Etoposide Side Effects
Now in the grand scheme of things, these side effects weren’t too bad. For awhile there I was sweating a whole lot and turning a lot in bed. I just couldn’t get comfortable and every time I’d wipe my forehead, more sweat would instantly appear. This went on for a bit before it started to subside and that’s when I felt the rumbly in my tumbly. I’ve felt nasueous on chemo before so that wasn’t anything new. You just hold on and try to think of other things. I also find that if I snack on graham crackers or other items that helps. But this rumbly was on a whole different level and added a brand new side effect for me. As the kids would say, I pooked. I was actually trying to pee in the plastic urinal when it all went down, or came up, so to speak. I did a quick look a the toilet, which had a blue cover over it since I am getting chemo. Nope, not gonna make that. Then I looked down at the trash can that was already full of trash. Nope, to much chance for blow back. So I went with the 3rd option which was the sink. And then proceeded to fill the sync pretty full with what was definitely my dinner. I puked 3 more times that night. Nothing too debilitating, but nothing to fun either. So far today I’m feeling somewhat nauseous but not pukey, so that’s good.

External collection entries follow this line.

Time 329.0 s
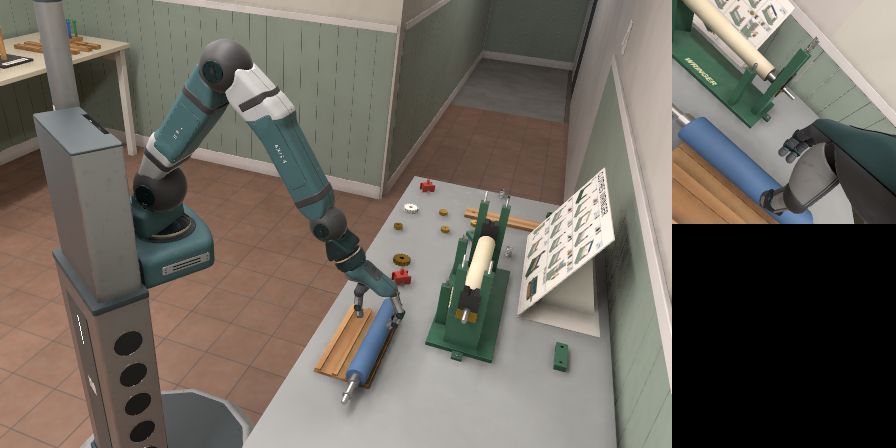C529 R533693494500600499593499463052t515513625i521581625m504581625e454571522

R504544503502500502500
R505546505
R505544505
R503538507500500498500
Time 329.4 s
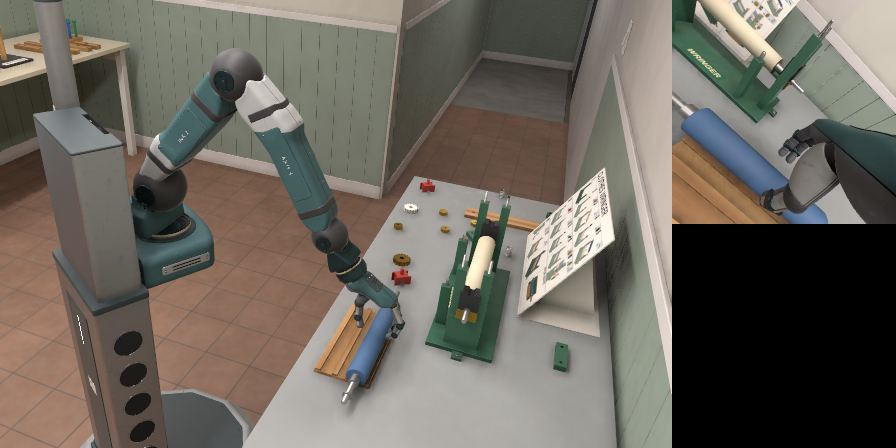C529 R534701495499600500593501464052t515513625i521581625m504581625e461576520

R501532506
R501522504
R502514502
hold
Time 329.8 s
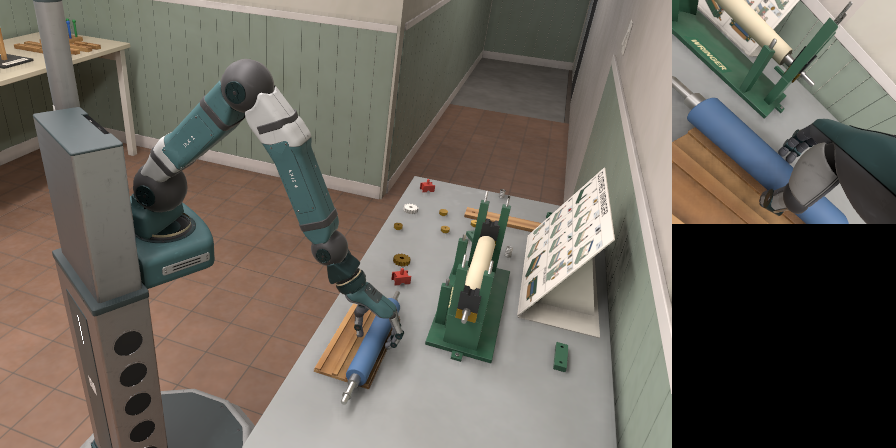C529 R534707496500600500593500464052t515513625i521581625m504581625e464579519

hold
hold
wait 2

Aside from the puking that started day -6 and the nausea that has lingered, day -6 hasn’t been too bad. Day -5 will be another rest day, because in the words of my nurse “when you get a dose of chemo that big, you need 2 days of rest.” On Day -4 we will start the total body irradiation. I’m sure I’ll have more fun experience to share from that. Until then, I hope you all enjoy your Day -5 and make the most of it!
A Duck Dynasty Prayer
Well we’re off to a good start. Or at least as good of a start as can be expected. I know darker days are coming, but I also know no matter how dark those days get, your light can overcome them. I am never in total darkness with you God. Let me see your light and hold on to that glimpse of you. As I toss and turn in my bed, let me realize it’s just for the moment. And that your light will overtake the darkness. Thank you for all the support we have. All the gifts, all the well wishes, all the notes/texts of encouragement. I thank you for it all. As I battle these next days, weeks and months I know you are by my side. Thank you for another day.